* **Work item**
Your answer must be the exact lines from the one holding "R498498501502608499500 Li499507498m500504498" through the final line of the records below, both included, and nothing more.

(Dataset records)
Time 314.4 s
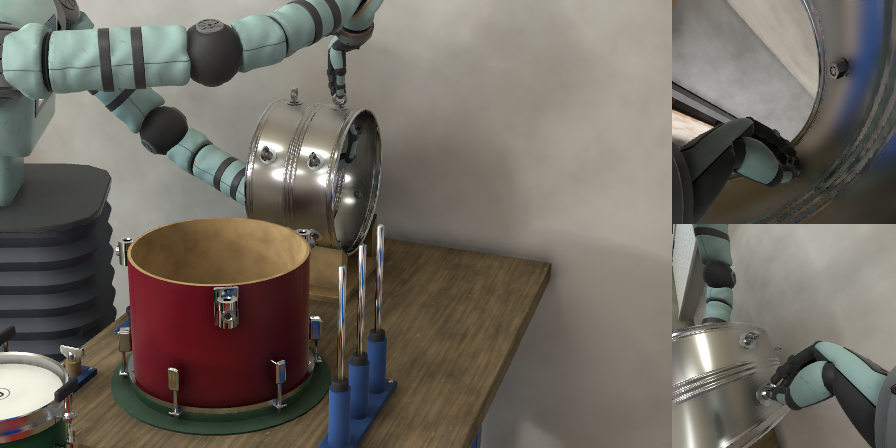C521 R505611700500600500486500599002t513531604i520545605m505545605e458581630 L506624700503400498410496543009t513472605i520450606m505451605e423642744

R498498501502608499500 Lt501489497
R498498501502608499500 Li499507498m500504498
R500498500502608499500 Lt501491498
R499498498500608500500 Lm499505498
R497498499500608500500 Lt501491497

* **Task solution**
R498498501502608499500 Li499507498m500504498
R500498500502608499500 Lt501491498
R499498498500608500500 Lm499505498
R497498499500608500500 Lt501491497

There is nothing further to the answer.